Immune checkpoint inhibitor-associated ON appears to differ from typical ON

Immune checkpoint inhibitor-associated ON appears to differ from typical ON


This retrospective case series describes 11 patients optic neuritis (ON) associated with immune checkpoint inhibitors.

Study design

Researchers assessed 18 eyes of 11 patients with ON associated with immune checkpoint inhibitors who were diagnosed at 3 centers between May 2017 and January 2020. They provide the details and outcomes from this rare but increasingly recognized complication.


Optic neuritis was associated with all 3 classes of immune checkpoint inhibitors (anti-cytotoxic T-lymphocyte associated antigen 4, anti-programmed cell death protein 1, and anti-programmed cell death ligand 1). Immune checkpoint inhibitor-associated ON occurred after a median of 4 drug cycles and 64% of cases were bilateral. Only 1 patient (10%), who also had coinciding uveitis, experienced eye pain. Dyschromatopsia was present in 67% of patients. Visual field defects were variable; patterns were diffuse (28%), arcuate or altitudinal (39%), central or cecocentral (22%), and no defect (11%). Ten patients had optic disc edema at presentation. Imaging by MRI often did not show enhancement of the optic nerve. The majority of patients received steroids and had improvement in vision.

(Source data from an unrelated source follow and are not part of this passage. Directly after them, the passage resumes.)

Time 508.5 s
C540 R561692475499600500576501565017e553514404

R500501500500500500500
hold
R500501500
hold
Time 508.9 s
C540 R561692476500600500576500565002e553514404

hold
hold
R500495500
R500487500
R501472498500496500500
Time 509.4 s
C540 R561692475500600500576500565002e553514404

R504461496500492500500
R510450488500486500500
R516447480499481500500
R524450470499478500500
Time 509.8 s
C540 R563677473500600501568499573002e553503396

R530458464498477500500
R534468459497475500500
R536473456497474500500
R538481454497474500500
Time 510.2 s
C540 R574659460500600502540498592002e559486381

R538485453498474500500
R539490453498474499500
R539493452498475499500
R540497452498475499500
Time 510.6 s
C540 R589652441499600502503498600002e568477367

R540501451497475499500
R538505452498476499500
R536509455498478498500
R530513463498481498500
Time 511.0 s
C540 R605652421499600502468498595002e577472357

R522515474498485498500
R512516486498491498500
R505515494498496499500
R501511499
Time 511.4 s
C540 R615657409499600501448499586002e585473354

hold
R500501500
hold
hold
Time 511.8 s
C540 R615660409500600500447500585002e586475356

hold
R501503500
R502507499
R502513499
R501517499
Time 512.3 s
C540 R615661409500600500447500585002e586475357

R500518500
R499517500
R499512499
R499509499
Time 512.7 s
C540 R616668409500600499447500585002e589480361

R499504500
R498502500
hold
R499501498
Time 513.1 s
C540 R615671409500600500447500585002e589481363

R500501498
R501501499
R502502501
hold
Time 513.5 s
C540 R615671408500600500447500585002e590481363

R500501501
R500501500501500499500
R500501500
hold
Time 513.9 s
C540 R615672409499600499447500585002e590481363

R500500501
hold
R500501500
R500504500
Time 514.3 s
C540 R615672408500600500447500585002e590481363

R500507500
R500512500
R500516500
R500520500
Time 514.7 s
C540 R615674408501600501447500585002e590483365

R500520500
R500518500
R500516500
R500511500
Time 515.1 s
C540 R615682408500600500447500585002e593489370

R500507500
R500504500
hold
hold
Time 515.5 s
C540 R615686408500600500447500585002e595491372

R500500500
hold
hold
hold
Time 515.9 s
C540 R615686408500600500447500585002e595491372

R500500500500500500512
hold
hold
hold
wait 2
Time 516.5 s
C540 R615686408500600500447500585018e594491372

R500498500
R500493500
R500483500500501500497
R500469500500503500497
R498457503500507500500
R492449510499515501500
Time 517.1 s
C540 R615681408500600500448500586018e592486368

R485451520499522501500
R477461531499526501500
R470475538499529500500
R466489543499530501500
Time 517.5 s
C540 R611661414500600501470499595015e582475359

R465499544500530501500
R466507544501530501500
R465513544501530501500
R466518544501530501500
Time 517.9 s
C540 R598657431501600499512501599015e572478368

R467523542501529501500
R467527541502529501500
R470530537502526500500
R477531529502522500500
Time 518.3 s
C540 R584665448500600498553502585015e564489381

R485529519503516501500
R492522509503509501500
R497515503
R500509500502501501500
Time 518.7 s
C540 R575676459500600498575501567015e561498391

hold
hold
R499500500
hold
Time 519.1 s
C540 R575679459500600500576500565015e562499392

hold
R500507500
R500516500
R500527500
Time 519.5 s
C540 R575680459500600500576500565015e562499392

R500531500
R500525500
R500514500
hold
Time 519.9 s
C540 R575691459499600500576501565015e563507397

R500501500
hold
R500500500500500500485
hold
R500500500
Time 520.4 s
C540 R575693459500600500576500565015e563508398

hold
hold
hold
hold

This was a retrospective study on a relatively small number of patients with variable treatment regimens.

Clinical significance

This study demonstrates that immune checkpoint inhibitor-associated ON tends to be different from typical optic neuritis in that it is more commonly bilateral, painless, spares color vision, is associated with disc edema, and lacks enhancement of the optic nerve on MRI. This complication should be on the differential diagnosis for any patient with new-onset vision loss while receiving checkpoint inhibitors.